Ekolojik ilişkiler, çevrelerindeki organizmalar arasındaki ve arasındaki etkileşimleri tanımlar. Bu etkileşimlerin, her iki türün de hayatta kalma ve üreme yeteneği veya "zindelik" üzerinde olumlu, olumsuz veya nötr etkileri olabilir. Tarafından Bu etkileri sınıflandıran ekolojistler, beş ana tür etkileşimi türetmiştir: yırtıcılık, rekabet, karşılıklılık, kommensalizm ve amensalizm.
Predasyon: Bir Kazanır, Bir Kaybeder
Predasyon, bir türün diğerinden kaynak elde ederek ve diğerinin zararına olarak yararlandığı iki tür arasındaki herhangi bir etkileşimi içerir. Genellikle bir türün diğerini öldürdüğü ve tükettiği klasik avcı-av etkileşimi ile ilişkilendirilse de, tüm yırtıcı etkileşimler bir organizmanın ölümüyle sonuçlanmaz. Otobur durumunda, bir otobur genellikle bitkinin sadece bir kısmını tüketir. Bu eylem bitkiye zarar verebileceği gibi, tohumların dağılmasına da neden olabilir. Birçok ekolojist, yırtıcılık tartışmalarına parazit etkileşimlerini dahil eder. Bu tür ilişkilerde parazit zamanla konakçıya zarar verir, hatta ölüme bile neden olur. Örnek olarak, parazit tenyalar kendilerini köpeklerin, insanların ve diğer hayvanların bağırsak astarına bağlarlar. memeliler, kısmen sindirilmiş yiyecekleri tüketir ve konakçıyı besinlerden yoksun bırakır, böylece konakçının Fitness.
Rekabet: Çift Negatif
Rekabet, birden fazla organizma aynı, sınırlı kaynak için rekabet ettiğinde ortaya çıkar. Bir türün sınırlı bir kaynağı kullanması diğerinin kullanılabilirliğini azalttığından, rekabet her ikisinin de uygunluğunu düşürür. Rekabet, farklı türler arasında veya aynı türün bireyleri arasında türler arası olabilir. 1930'larda Rus ekolojist Georgy Gause, aynı sınırlayıcı kaynak için rekabet eden iki türün aynı anda aynı yerde bir arada yaşayamayacağını öne sürdü. Sonuç olarak, bir tür yok olmaya sürüklenebilir veya evrim rekabeti azaltır.

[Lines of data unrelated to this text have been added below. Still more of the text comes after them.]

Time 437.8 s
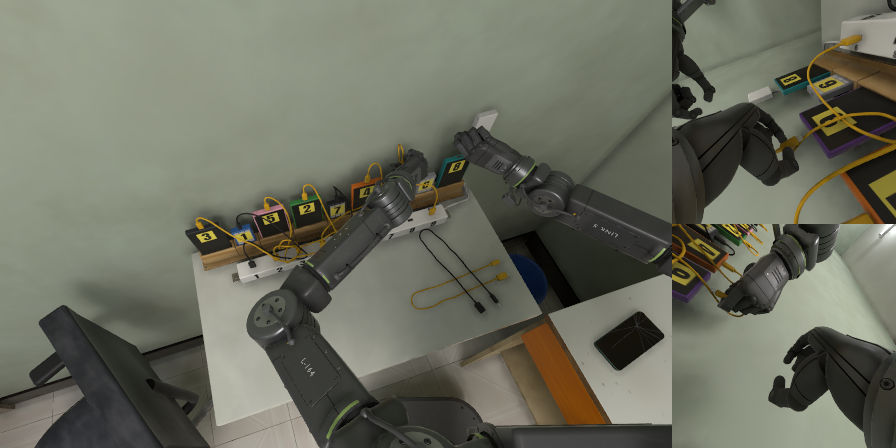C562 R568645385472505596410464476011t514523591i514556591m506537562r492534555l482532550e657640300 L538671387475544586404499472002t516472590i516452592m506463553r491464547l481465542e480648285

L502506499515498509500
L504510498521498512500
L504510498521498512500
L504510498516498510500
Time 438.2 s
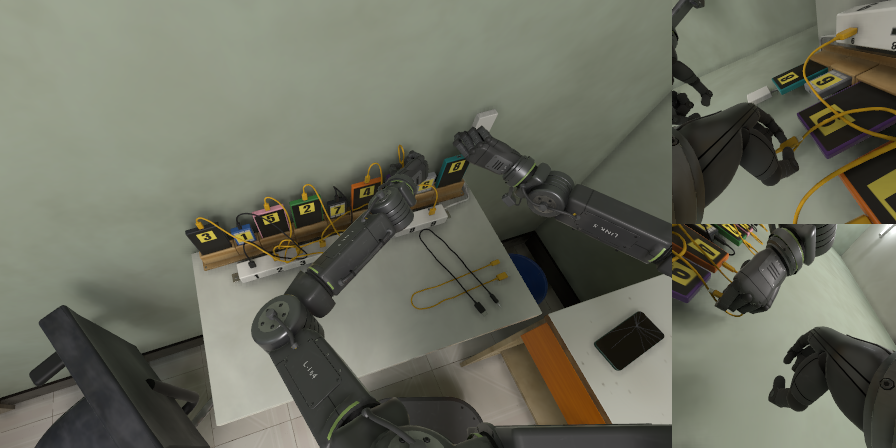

Karşılıklılık: Herkes Kazanır
Karşılıklılık, her iki türe de fayda sağlayan bir etkileşimi tanımlar. İyi bilinen bir örnek, likenleri oluşturan alg ve mantar arasındaki karşılıklı ilişkide mevcuttur. Fotosentez yapan alg, mantara besin sağlar ve karşılığında koruma kazanır. İlişki aynı zamanda likenlerin tek başına her iki organizma için de barınmayan habitatları kolonize etmesine izin verir. Nadir durumlarda, karşılıklı ortaklar hile yapar. Bazı arılar ve kuşlar, karşılığında tozlaşma hizmetleri sağlamadan yiyecek ödülleri alırlar. Bu "nektar hırsızları" çiçeğin tabanında bir delik çiğnerler ve üreme yapıları ile teması kaçırırlar.
Komensalizm: Olumlu/Sıfır Etkileşim
Bir türün fayda sağladığı ve diğerinin etkilenmediği bir etkileşim, kommensalizm olarak bilinir. Örnek olarak, sığır ak balıkçılları ve kahverengi başlı inek kuşları, sığır ve atlarla yakın ilişki içinde beslenirler ve çiftlik hayvanlarının hareketiyle kıpkırmızı olan böceklerle beslenirler. Kuşlar bu ilişkiden yararlanır, ancak hayvanlar genellikle faydalanmaz. Kommensalizm ile karşılıklılığı birbirinden ayırmak çoğu zaman zordur. Örneğin, ak balıkçıl veya inek kuşu, hayvanın sırtındaki keneler veya diğer zararlılarla beslenirse, ilişki daha uygun bir şekilde karşılıklı olarak tanımlanır.
Amensalizm: Negatif/Sıfır Etkileşim
Amensalizm, bir türün varlığının diğeri üzerinde olumsuz bir etkiye sahip olduğu, ancak ilk türün etkilenmediği bir etkileşimi tanımlar. Örneğin, bir arazide yürüyen bir fil sürüsü kırılgan bitkileri ezebilir. Amensalistik etkileşimler genellikle bir tür, başka bir türe zararlı kimyasal bir bileşik ürettiğinde ortaya çıkar. Kara cevizin köklerinde üretilen kimyasal juglon, diğer ağaç ve çalıların büyümesini engeller, ancak ceviz ağacı üzerinde hiçbir etkisi yoktur.